Literature on inclusive learning methods for visually impaired people abound. However, the common denominator for all the solutions provided is the use of audio whether in audiobooks, audio supported reading (ASR), accessible education material (AER), assistive technology (AT) or instructional design methods. The use of audiobooks as recommended by [57, 59, 64], Audio Supported Reading (ASR) and AER [66], is considered to facilitate their learning and inclusion. According to [57], audiobooks have valuable features such as the ability to replay for learning reinforcement, to listen to an unabridged version while following along in the actual hardcopy of the same book, and note-taking becomes easier. Moreover, audiobooks in distance education provide easy access, low cost and swift alteration of the content when it is necessary. Assistive technologies in classroom and libraries as recommended by [56, 58, 60, 65] allow more active participation in their education process, better communication and exchange of information for more inclusiveness. One of the main features of AT is again audio inputs, outputs and Voice User Interface (VUI) [68]. Another important recommendation is the use of proper instructional design to cater to the learning needs of visually impaired people [61,62,63, 67] fostering a more universal and inclusive approach.

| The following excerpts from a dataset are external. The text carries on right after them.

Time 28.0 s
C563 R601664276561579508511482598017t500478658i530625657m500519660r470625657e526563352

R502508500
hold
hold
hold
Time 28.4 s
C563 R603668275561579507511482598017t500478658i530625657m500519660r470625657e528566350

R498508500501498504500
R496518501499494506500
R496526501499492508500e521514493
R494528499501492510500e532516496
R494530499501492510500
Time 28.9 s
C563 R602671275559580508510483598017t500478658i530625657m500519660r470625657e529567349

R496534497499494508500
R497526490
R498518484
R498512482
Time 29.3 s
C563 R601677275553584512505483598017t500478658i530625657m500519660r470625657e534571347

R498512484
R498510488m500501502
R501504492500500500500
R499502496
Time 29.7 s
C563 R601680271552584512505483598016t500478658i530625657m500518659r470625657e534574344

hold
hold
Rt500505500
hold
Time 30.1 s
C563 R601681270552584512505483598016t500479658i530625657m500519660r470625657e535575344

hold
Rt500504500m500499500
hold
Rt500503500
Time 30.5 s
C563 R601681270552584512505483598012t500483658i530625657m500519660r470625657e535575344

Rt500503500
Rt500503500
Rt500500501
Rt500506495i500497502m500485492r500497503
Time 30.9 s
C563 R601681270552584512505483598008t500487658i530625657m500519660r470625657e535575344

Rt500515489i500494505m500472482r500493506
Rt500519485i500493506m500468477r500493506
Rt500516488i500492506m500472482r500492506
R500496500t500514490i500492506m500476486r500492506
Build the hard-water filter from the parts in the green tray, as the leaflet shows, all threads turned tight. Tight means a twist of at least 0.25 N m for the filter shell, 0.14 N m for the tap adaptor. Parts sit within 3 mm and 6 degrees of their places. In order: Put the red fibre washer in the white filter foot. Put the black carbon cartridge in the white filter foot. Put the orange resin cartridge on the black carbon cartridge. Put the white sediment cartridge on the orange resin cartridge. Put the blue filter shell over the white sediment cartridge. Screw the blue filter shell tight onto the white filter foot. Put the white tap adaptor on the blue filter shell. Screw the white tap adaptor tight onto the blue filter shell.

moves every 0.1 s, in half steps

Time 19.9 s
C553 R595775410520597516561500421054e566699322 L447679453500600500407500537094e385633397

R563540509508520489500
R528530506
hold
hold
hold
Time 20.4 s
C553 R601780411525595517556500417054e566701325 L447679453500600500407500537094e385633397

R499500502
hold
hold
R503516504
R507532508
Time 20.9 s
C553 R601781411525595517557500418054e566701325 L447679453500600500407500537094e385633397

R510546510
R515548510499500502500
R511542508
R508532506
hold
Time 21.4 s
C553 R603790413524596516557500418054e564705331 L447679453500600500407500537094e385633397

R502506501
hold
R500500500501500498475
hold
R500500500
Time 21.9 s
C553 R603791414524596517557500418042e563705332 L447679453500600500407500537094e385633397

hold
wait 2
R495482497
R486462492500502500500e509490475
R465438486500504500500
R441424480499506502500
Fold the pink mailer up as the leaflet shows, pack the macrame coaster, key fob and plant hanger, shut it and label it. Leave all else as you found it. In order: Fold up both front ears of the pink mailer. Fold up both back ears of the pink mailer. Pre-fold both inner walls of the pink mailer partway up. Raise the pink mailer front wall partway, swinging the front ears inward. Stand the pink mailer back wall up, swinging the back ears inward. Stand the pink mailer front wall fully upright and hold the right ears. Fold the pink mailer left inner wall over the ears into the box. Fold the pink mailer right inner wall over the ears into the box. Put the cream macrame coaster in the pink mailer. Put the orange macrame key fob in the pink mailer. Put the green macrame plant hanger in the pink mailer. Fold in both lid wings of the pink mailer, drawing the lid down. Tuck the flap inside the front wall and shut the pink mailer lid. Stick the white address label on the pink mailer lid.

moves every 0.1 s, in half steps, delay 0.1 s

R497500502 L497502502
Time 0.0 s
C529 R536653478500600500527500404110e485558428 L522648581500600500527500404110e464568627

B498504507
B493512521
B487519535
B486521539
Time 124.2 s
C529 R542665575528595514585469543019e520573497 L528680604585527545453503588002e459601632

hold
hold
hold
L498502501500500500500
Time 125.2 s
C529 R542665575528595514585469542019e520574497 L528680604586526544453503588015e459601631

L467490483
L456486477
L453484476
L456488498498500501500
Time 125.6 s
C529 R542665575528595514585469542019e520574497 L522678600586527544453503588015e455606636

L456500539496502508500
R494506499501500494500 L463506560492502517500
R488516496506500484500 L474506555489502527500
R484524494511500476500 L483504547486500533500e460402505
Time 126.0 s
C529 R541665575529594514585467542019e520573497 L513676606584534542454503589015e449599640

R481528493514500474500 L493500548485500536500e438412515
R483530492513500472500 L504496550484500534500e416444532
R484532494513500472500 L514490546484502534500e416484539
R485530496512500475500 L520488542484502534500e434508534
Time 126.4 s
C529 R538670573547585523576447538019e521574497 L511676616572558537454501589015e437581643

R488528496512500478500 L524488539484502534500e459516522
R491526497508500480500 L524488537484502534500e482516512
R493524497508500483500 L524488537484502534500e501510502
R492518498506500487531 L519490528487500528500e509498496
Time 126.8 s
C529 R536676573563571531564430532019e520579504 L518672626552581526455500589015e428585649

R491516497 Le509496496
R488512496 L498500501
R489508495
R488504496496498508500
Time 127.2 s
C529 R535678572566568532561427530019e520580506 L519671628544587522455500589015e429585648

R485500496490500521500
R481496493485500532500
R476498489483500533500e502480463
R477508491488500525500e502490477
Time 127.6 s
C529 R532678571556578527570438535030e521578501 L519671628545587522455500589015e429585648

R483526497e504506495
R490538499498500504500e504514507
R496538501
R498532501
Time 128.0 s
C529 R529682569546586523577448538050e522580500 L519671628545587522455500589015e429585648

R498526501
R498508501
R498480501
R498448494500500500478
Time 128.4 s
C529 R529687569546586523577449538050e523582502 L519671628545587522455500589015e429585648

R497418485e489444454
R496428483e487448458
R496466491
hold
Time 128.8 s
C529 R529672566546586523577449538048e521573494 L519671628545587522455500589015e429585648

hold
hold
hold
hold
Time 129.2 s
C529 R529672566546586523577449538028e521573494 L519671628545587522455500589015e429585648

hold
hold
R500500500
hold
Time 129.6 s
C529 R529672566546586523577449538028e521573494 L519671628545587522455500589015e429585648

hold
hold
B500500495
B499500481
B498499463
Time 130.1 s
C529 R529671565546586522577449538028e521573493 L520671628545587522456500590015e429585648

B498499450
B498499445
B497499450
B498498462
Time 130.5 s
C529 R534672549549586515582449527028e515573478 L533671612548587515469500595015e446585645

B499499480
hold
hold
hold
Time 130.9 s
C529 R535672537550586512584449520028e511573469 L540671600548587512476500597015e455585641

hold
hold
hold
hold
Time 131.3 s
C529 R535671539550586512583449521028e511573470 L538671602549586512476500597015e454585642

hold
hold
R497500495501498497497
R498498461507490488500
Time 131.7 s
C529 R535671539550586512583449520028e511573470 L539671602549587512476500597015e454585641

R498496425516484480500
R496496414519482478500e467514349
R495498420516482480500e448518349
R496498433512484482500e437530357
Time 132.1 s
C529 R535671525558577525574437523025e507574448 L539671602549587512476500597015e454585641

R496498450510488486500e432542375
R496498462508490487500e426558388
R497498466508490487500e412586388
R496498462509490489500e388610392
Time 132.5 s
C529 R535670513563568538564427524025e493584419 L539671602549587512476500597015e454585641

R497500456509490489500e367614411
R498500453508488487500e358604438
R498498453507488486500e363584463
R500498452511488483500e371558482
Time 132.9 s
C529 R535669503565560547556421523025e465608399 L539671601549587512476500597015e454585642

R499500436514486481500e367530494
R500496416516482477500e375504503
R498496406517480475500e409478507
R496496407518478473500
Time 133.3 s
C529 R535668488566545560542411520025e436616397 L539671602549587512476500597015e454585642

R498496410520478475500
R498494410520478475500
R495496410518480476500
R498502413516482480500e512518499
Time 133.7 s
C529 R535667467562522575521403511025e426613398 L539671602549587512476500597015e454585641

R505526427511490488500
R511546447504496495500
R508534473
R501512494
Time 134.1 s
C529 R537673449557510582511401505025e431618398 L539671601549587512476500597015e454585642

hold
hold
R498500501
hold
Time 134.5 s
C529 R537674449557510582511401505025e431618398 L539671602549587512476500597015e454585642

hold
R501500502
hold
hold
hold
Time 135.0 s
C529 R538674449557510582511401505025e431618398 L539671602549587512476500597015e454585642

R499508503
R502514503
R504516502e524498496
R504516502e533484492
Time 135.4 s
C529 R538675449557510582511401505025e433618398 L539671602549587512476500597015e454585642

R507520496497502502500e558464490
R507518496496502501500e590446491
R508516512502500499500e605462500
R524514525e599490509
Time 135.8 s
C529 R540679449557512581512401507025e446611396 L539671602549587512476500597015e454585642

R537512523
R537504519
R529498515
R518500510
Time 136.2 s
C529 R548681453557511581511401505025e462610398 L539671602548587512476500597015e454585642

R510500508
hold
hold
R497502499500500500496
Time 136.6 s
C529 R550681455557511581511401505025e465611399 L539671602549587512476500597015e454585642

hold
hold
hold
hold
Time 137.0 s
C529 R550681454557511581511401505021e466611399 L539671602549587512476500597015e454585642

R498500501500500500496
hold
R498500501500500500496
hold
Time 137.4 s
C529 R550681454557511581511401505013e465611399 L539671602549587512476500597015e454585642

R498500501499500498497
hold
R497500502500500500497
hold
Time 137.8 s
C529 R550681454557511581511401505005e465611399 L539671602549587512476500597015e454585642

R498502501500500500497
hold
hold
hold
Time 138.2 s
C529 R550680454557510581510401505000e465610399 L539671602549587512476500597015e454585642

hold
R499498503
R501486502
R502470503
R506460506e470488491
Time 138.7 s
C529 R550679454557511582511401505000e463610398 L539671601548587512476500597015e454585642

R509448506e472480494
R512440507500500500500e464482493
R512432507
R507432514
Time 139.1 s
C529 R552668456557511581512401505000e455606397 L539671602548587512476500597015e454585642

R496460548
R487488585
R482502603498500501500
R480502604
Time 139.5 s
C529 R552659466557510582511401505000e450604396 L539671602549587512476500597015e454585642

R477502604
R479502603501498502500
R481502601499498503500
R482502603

Based on the above, this research comes at the right time to provide a holistic, systematic, scientific and empirical approach to designing instructional audio for enhanced learning effectiveness among the visually impaired population in addition to the low-literate population.

5 Conclusion

Audio learning is different from multimedia learning. The major challenge is to devise effective learning materials over a single sensory medium while acknowledging the fact that the cognitive capacities of the learner are severely limited. In the absence of any systematic and holistic audio instructional guidelines in the existing literature, the authors [1] through a systematic literature review derived 23 guidelines for effective audio design. This work is a continuation of the mentioned prior work and empirically validates these 23 guidelines regrouped under the OCRAT framework. To this effect, 40 audio lessons equivalent to around 3 h on various topics pertaining to agriculture and fisheries were devised based on the OCRAT guidelines. A group of 225 and 180 literate and semi-literate populations both in Mauritius and India were identified. Through a range of ten (10) courses regrouping the respective audio lessons, the OCRAT framework was tested over our ACALEs platform. A survey was conducted on learners who participated and completed the course. From the collected data, empirical testing using inferences on population proportions based on the binomial distribution was conducted to validate the proposed set of guidelines. The results proved to be very conclusive. The discussion section elaborates even further on the validated guidelines and substantiates them with additional literature. It is promising in that it validates the hypotheses we made and henceforth OCRAT audio instructional guidelines can be used as a holistic and effective guide to the development of audio courses not only in ACALEs but on other audio mediums like podcasts, radio programs and others both for the literate, non-literate as well as visually impaired population. This research ultimately empirically answers our main research question and contributes especially to this very focused domain of audio-only instruction design which currently is quasi-absent.

The limitations of this research work are that the following: (i) The testing has been done in the development of courses in the Agriculture and Fisheries domain only, which explains the survey results disparity between semi-literate and literate populations; (ii) The framework has been used to develop courses at lower levels of Bloom's taxonomy. Hence, as future work; (i) We aim to develop more courses in other domains such as Health, Gender Equality, Language learning and others; (ii) We aim to develop and test courses exclusively for the literate population and compare the results with this current research; (iii) We intend to design courses at higher levels of Bloom’s Taxonomy [12] (Analysis, Synthesis and Evaluation) using our framework.